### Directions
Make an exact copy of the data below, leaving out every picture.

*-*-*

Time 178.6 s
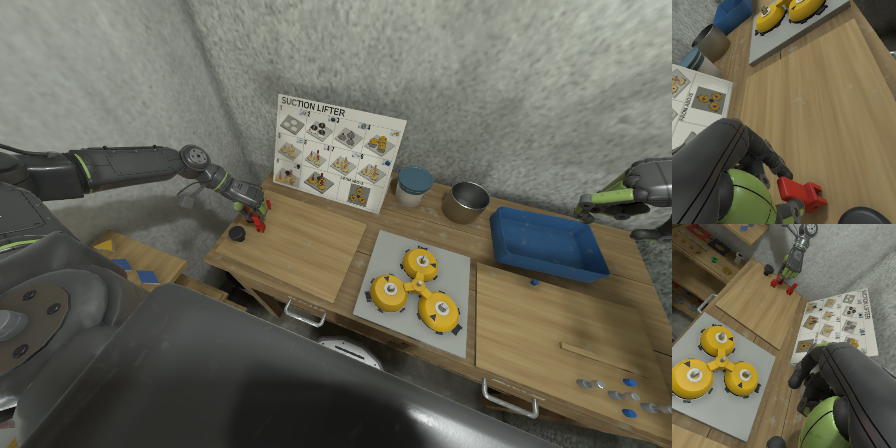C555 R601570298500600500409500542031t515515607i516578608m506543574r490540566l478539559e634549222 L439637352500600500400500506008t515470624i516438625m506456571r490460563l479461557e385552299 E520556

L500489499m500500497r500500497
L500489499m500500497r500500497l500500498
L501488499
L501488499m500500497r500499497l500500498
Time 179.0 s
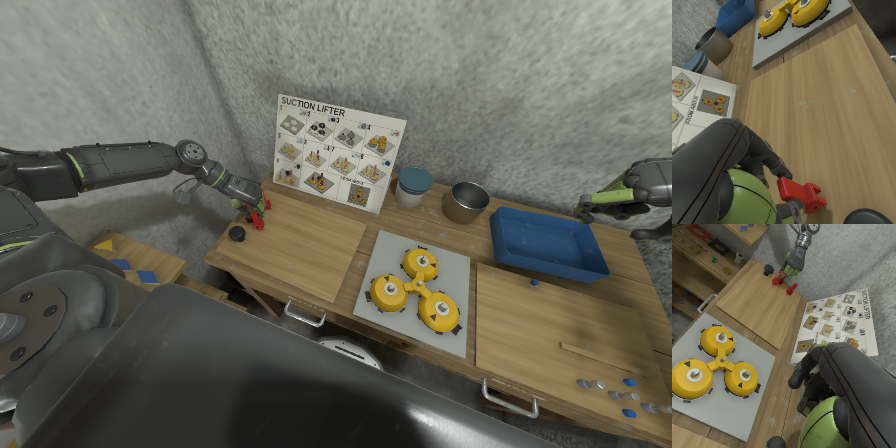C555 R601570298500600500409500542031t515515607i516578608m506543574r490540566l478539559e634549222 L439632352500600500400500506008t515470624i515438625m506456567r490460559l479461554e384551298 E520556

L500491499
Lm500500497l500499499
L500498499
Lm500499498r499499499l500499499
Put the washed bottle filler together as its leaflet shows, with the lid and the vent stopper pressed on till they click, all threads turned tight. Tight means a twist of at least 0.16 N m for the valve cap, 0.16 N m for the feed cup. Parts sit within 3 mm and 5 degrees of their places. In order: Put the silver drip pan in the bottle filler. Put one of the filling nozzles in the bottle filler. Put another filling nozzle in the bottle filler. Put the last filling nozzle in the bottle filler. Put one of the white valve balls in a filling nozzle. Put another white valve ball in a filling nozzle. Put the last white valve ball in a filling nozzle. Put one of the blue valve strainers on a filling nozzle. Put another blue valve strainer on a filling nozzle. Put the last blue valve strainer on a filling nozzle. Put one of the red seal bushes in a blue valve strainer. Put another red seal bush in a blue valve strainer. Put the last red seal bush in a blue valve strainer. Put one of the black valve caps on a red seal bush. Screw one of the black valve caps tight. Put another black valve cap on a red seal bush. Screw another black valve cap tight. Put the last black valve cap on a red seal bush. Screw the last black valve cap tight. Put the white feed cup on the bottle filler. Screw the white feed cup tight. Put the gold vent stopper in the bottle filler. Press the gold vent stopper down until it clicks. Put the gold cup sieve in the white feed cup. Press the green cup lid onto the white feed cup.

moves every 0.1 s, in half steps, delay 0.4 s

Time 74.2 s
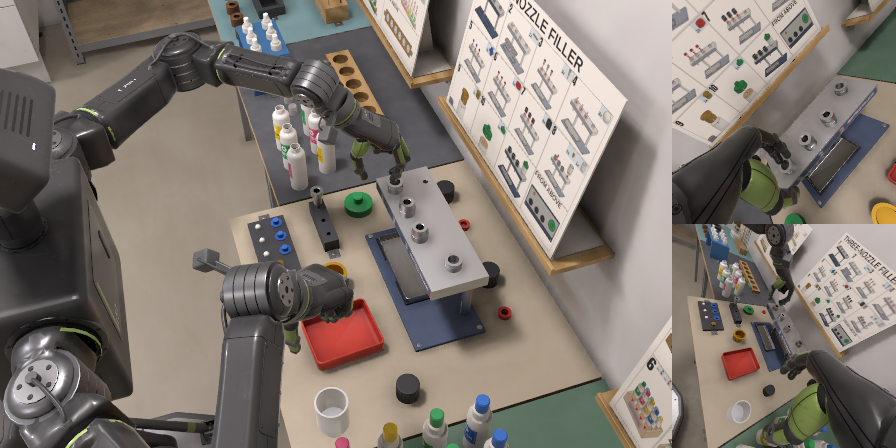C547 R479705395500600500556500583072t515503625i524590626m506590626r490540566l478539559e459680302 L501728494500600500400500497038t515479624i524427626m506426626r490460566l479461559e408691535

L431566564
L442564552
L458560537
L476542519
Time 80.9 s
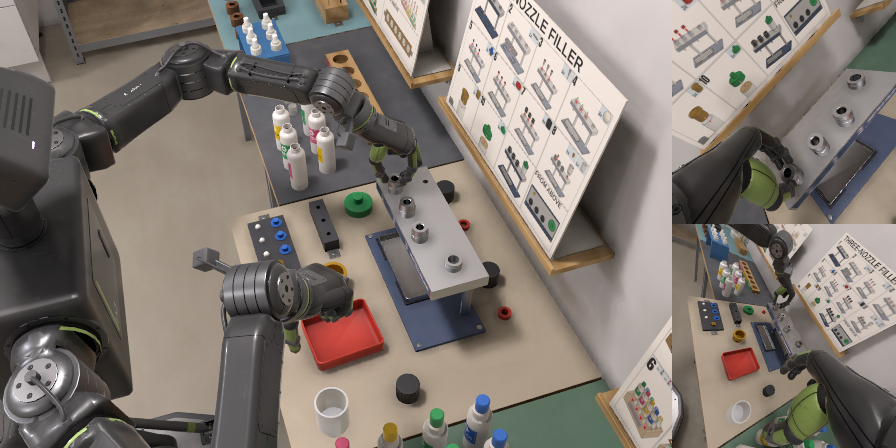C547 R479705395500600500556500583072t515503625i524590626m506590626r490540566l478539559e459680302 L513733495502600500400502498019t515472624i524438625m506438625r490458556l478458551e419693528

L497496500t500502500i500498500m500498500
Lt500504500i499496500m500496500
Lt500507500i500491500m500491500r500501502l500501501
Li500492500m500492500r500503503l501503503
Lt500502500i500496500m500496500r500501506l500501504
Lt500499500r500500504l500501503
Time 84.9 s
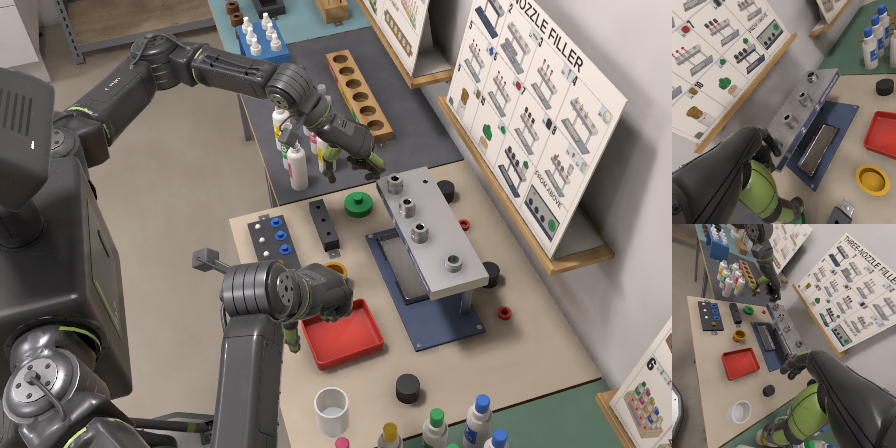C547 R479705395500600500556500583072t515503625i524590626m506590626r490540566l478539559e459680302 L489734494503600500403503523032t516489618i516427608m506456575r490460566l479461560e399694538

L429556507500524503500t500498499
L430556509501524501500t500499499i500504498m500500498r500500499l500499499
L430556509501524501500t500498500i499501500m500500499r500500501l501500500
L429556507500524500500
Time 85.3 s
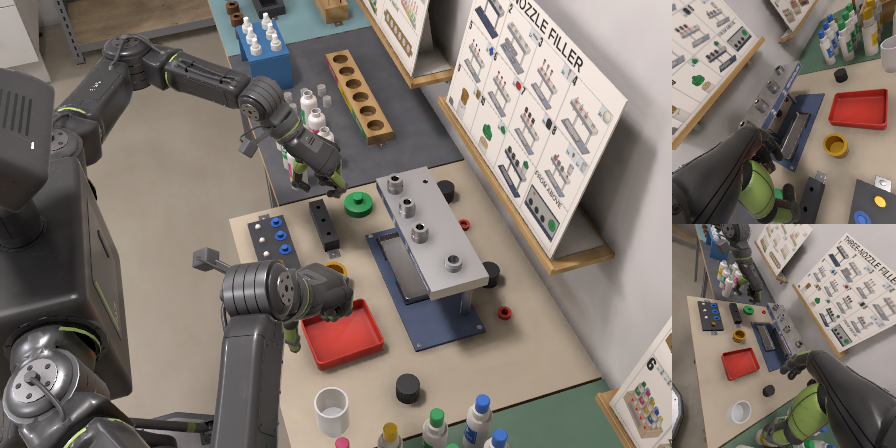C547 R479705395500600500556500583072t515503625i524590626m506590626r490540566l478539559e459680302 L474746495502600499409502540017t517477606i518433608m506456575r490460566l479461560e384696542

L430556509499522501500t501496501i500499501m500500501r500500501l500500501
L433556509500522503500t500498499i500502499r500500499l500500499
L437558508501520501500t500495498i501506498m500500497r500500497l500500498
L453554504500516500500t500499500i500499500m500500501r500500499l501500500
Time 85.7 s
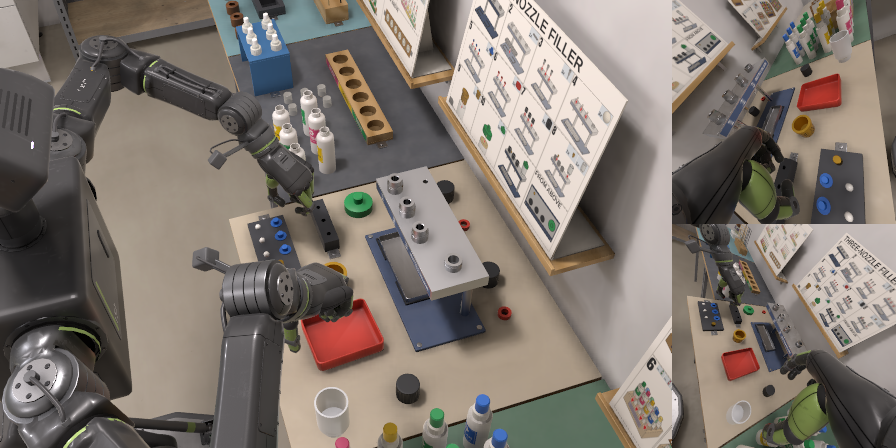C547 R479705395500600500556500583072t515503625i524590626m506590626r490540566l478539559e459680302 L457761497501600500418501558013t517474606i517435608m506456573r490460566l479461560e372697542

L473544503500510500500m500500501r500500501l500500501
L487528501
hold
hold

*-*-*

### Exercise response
Time 178.6 s
C555 R601570298500600500409500542031t515515607i516578608m506543574r490540566l478539559e634549222 L439637352500600500400500506008t515470624i516438625m506456571r490460563l479461557e385552299 E520556

L500489499m500500497r500500497
L500489499m500500497r500500497l500500498
L501488499
L501488499m500500497r500499497l500500498
Time 179.0 s
C555 R601570298500600500409500542031t515515607i516578608m506543574r490540566l478539559e634549222 L439632352500600500400500506008t515470624i515438625m506456567r490460559l479461554e384551298 E520556

L500491499
Lm500500497l500499499
L500498499
Lm500499498r499499499l500499499
Put the washed bottle filler together as its leaflet shows, with the lid and the vent stopper pressed on till they click, all threads turned tight. Tight means a twist of at least 0.16 N m for the valve cap, 0.16 N m for the feed cup. Parts sit within 3 mm and 5 degrees of their places. In order: Put the silver drip pan in the bottle filler. Put one of the filling nozzles in the bottle filler. Put another filling nozzle in the bottle filler. Put the last filling nozzle in the bottle filler. Put one of the white valve balls in a filling nozzle. Put another white valve ball in a filling nozzle. Put the last white valve ball in a filling nozzle. Put one of the blue valve strainers on a filling nozzle. Put another blue valve strainer on a filling nozzle. Put the last blue valve strainer on a filling nozzle. Put one of the red seal bushes in a blue valve strainer. Put another red seal bush in a blue valve strainer. Put the last red seal bush in a blue valve strainer. Put one of the black valve caps on a red seal bush. Screw one of the black valve caps tight. Put another black valve cap on a red seal bush. Screw another black valve cap tight. Put the last black valve cap on a red seal bush. Screw the last black valve cap tight. Put the white feed cup on the bottle filler. Screw the white feed cup tight. Put the gold vent stopper in the bottle filler. Press the gold vent stopper down until it clicks. Put the gold cup sieve in the white feed cup. Press the green cup lid onto the white feed cup.

moves every 0.1 s, in half steps, delay 0.4 s

Time 74.2 s
C547 R479705395500600500556500583072t515503625i524590626m506590626r490540566l478539559e459680302 L501728494500600500400500497038t515479624i524427626m506426626r490460566l479461559e408691535

L431566564
L442564552
L458560537
L476542519
Time 80.9 s
C547 R479705395500600500556500583072t515503625i524590626m506590626r490540566l478539559e459680302 L513733495502600500400502498019t515472624i524438625m506438625r490458556l478458551e419693528

L497496500t500502500i500498500m500498500
Lt500504500i499496500m500496500
Lt500507500i500491500m500491500r500501502l500501501
Li500492500m500492500r500503503l501503503
Lt500502500i500496500m500496500r500501506l500501504
Lt500499500r500500504l500501503
Time 84.9 s
C547 R479705395500600500556500583072t515503625i524590626m506590626r490540566l478539559e459680302 L489734494503600500403503523032t516489618i516427608m506456575r490460566l479461560e399694538

L429556507500524503500t500498499
L430556509501524501500t500499499i500504498m500500498r500500499l500499499
L430556509501524501500t500498500i499501500m500500499r500500501l501500500
L429556507500524500500
Time 85.3 s
C547 R479705395500600500556500583072t515503625i524590626m506590626r490540566l478539559e459680302 L474746495502600499409502540017t517477606i518433608m506456575r490460566l479461560e384696542

L430556509499522501500t501496501i500499501m500500501r500500501l500500501
L433556509500522503500t500498499i500502499r500500499l500500499
L437558508501520501500t500495498i501506498m500500497r500500497l500500498
L453554504500516500500t500499500i500499500m500500501r500500499l501500500
Time 85.7 s
C547 R479705395500600500556500583072t515503625i524590626m506590626r490540566l478539559e459680302 L457761497501600500418501558013t517474606i517435608m506456573r490460566l479461560e372697542

L473544503500510500500m500500501r500500501l500500501
L487528501
hold
hold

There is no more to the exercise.